Une rencontre récente avec une grande entreprise m’a montré que ce n’est pas toujours aussi simple. Voici donc un responsable de l’innovation au niveau groupe, qui est par ailleurs responsable d’une grande zone géographique et donc peu suspect d’ignorance des réalités opérationnelles et stratégiques de son groupe, qui présente son approche de l’innovation au comité de direction lors de sa nomination au poste. Or il se fait très rapidement recadrer par ledit comité. L’innovation, lui dit-on, c’est inventer les marchés de demain, travailler sur les ruptures, les fameux océans bleus. Il ne faut pas toucher aux business actuels. Au-delà d’une question de définition et de vision, sans doute faut-il y voir là une dimension politique. Tant que notre innovateur s’intéresse aux ruptures, il ne touche pas aux divisions existantes et ne menace donc personne. Ainsi, la crainte de le voir empiêter sur leur territoire pousse les dirigeants des unités d’affaire à le faire s’engager dans l’innovation de rupture, en contradiction directe avec la théorie.
Comment une telle difficulté peut-elle être contournée? Avant tout par la formation des hauts dirigeants aux concepts de l’innovation. Etre capable de définir une vision commune et un vocabulaire commun pour parler de la même chose est une étape indispensable pour démarrer une approche d’innovation.

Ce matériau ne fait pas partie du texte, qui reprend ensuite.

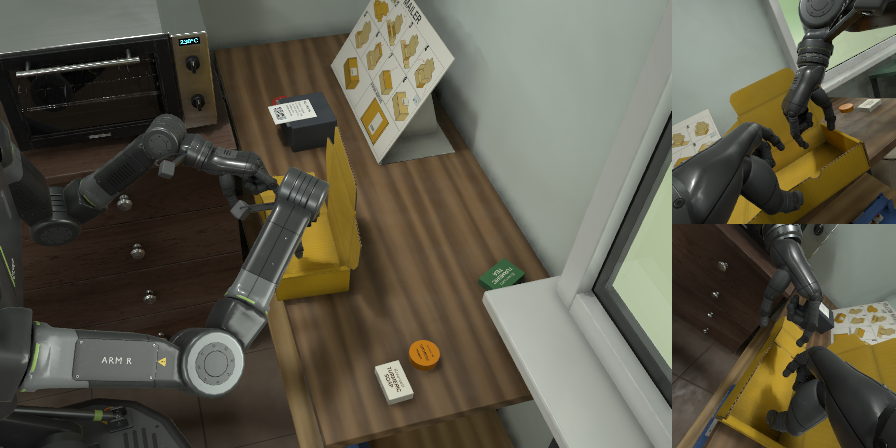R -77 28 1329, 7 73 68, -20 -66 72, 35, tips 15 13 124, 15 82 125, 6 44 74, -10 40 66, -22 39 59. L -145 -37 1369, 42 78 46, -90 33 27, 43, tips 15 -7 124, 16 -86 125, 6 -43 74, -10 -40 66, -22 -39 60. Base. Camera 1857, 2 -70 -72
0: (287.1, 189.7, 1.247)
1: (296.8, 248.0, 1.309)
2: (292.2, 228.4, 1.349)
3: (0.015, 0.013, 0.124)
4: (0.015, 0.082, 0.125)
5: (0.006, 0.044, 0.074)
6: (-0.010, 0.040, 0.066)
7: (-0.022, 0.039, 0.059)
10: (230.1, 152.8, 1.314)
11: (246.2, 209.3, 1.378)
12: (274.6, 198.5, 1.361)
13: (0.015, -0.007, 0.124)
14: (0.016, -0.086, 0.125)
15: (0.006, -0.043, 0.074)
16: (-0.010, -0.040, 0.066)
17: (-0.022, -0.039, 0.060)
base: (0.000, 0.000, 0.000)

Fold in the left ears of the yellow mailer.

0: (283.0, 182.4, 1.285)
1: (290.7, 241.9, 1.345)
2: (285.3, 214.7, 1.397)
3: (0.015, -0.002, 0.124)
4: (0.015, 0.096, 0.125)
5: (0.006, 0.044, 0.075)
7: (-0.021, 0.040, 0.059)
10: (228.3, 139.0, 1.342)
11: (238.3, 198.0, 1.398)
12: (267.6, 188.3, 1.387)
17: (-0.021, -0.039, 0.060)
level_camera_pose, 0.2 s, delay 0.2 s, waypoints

L’innovation, c’est à la fois rénover en permanence les produits et services existants ainsi que les modes de fonctionnement et d’organisation (innovation continue), et travailler sur les marchés de demain (innovation de rupture). L’un ne peut aller sans l’autre.
2 réflexions au sujet de « L’innovation incrémentale c’est difficile aussi »

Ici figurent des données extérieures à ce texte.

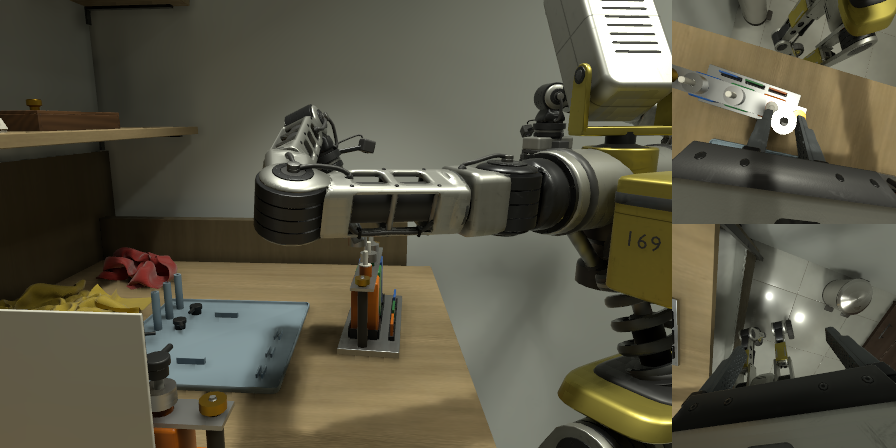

Vous avez raison, les deux types d’innovation sont importants. Il est essentiel de faire de l’innovation de rupture pour réinventer les marchés de demain. Mais à quoi cela servirait-il si on ne sait pas exploiter les marchés d’aujourd’hui avec l’innovation incrémentale ? L’innovation de rupture, c’est faire germer la graine. L’innovation incrémentale, c’est la faire croître pour qu’elle devienne un arbre qui donne des fruits.
Merci Benoît. Effectivement cela ne veut pas dire qu’il ne faut jamais d’innovation de rupture.